Никто, конечно, не услышал его, никто не отозвался. Тогда он с трудом поднялся с топчана, прошаркал до двери и уже совсем было решился постучать, но в последний момент рука его дрогнула от мелькнувшего в голове воспоминания о последней расправе, которую устроил ему надзиратель. Тогда он прижался щекой к закрытому глазку, вделанному в дверь, чтобы подсматривать за ним, и закричал во всю мочь: «Эй, тюремщик!» Он знал, что надзиратель всегда сидит за дверью, на старом скрипучем табурете – курит трубку, играет с сыном в шахматы или пьёт пиво, или просто дремлет.
– Эй, тюремщик!
Его голос пытался впиться в металлическую обивку двери, царапался в неё, как попавший в клетку зверь, дрожал, прежде чем снова разбиться о стены. Но, кажется, он был наконец-то услышан.

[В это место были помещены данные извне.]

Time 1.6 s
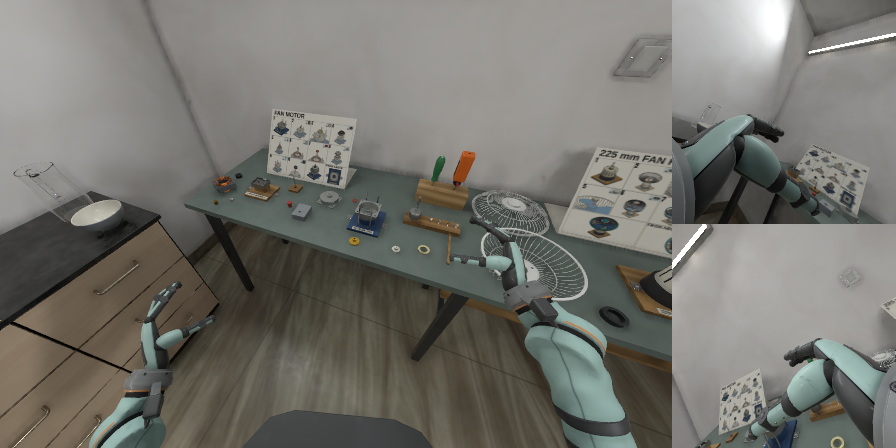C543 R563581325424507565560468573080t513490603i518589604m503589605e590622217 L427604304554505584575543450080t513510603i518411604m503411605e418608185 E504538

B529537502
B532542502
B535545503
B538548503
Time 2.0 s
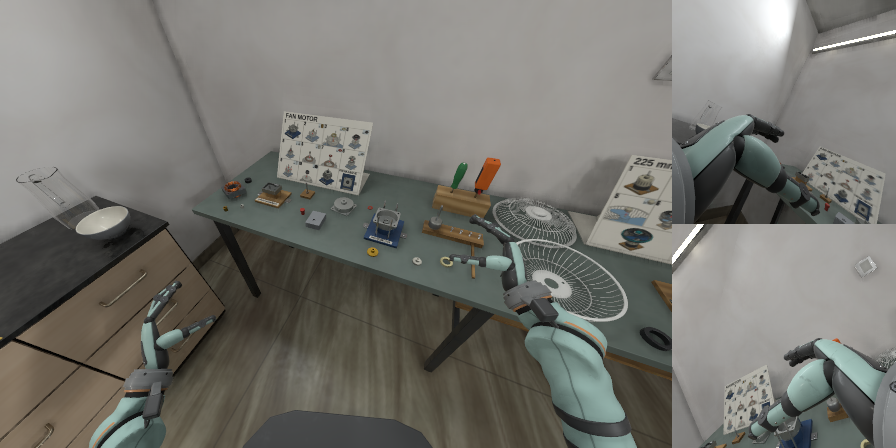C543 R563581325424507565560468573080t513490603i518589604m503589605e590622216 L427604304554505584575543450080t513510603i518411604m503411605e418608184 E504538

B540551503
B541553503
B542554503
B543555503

Загремел засов, дверь открылась, пропустив внутрь камеры слабый желтушный свет из коридора. За порогом выросла фигура надзирателя – полноватая, ссутуленная усталостью, которая даже лицо его с обвислыми усами делала каким-то расплывчатым, нечётким, будто ты смотришь на него сквозь матовое стекло или через мутную воду. В руке он держал наготове дубинку хмурого вида, если только предмет может иметь хмурый вид. За спиной надзирателя узник увидел любопытное мальчишеское лицо. Это был сын надзирателя, лет пятнадцати, кажется, но не по возрасту взрослый и серьёзный.
– Вы будете бить его, отец? – вопросил отрок. – Можно я стану смотреть?
Надзиратель даже не обернулся, его взгляд упёрся в узника двумя кинжалами, приставленными к горлу.
– Как ты меня назвал, узник?
Усталый голос его прозвучал как будто даже мягко.
– Я только хотел узнать, идёт ли на улице дождь, – отозвался узник, предчувствуя недоброе и робея.
– Как ты меня назвал, сволочь?
– Это даже я слышал, отец, – вмешался из-за двери надзирателев сын. – Он назвал вас…
– Заткнись! – перебил его надзиратель.
– Я только хотел узнать… – промямлил узник, но надзиратель не дал ему договорить:
– И ты заткнись!
Узник умолк, испуганно отступил на шаг, на всякий случай прикрывая голову рукой. Надзиратель не имел привычки особо разбираться, куда наносит удары, а в запале мог и убить, попади он нечаянно по виску. Дубинка у него была небольшая, но дубовая и достаточно тяжёлая. Такой, вероятно, даже голову размозжить особого труда не составит.